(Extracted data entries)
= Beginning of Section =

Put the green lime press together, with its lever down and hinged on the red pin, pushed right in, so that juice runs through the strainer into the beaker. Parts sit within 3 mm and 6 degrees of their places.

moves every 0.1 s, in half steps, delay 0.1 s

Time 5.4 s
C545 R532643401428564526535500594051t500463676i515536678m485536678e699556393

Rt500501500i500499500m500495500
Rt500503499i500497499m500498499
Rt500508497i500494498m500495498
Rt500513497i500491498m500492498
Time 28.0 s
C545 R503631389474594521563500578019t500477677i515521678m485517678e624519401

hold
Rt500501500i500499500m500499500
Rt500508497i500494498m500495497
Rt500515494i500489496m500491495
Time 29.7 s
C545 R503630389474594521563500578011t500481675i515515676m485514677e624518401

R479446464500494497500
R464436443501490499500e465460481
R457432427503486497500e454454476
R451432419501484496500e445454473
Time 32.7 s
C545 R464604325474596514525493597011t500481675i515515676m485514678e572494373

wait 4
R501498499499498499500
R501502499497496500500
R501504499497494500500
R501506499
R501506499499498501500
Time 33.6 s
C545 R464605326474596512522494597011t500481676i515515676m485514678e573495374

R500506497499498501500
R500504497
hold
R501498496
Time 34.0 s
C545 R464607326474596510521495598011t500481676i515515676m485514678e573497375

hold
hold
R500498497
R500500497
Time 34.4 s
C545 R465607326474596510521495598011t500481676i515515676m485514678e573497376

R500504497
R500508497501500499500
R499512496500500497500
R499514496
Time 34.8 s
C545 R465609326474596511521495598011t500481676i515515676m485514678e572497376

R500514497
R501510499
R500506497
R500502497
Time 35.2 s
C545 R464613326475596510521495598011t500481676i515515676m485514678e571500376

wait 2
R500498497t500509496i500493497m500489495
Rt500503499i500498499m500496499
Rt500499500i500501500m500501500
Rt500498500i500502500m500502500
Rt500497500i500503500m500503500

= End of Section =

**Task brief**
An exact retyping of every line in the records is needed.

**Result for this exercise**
Put the green lime press together, with its lever down and hinged on the red pin, pushed right in, so that juice runs through the strainer into the beaker. Parts sit within 3 mm and 6 degrees of their places.

moves every 0.1 s, in half steps, delay 0.1 s

Time 5.4 s
C545 R532643401428564526535500594051t500463676i515536678m485536678e699556393

Rt500501500i500499500m500495500
Rt500503499i500497499m500498499
Rt500508497i500494498m500495498
Rt500513497i500491498m500492498
Time 28.0 s
C545 R503631389474594521563500578019t500477677i515521678m485517678e624519401

hold
Rt500501500i500499500m500499500
Rt500508497i500494498m500495497
Rt500515494i500489496m500491495
Time 29.7 s
C545 R503630389474594521563500578011t500481675i515515676m485514677e624518401

R479446464500494497500
R464436443501490499500e465460481
R457432427503486497500e454454476
R451432419501484496500e445454473
Time 32.7 s
C545 R464604325474596514525493597011t500481675i515515676m485514678e572494373

wait 4
R501498499499498499500
R501502499497496500500
R501504499497494500500
R501506499
R501506499499498501500
Time 33.6 s
C545 R464605326474596512522494597011t500481676i515515676m485514678e573495374

R500506497499498501500
R500504497
hold
R501498496
Time 34.0 s
C545 R464607326474596510521495598011t500481676i515515676m485514678e573497375

hold
hold
R500498497
R500500497
Time 34.4 s
C545 R465607326474596510521495598011t500481676i515515676m485514678e573497376

R500504497
R500508497501500499500
R499512496500500497500
R499514496
Time 34.8 s
C545 R465609326474596511521495598011t500481676i515515676m485514678e572497376

R500514497
R501510499
R500506497
R500502497
Time 35.2 s
C545 R464613326475596510521495598011t500481676i515515676m485514678e571500376

wait 2
R500498497t500509496i500493497m500489495
Rt500503499i500498499m500496499
Rt500499500i500501500m500501500
Rt500498500i500502500m500502500
Rt500497500i500503500m500503500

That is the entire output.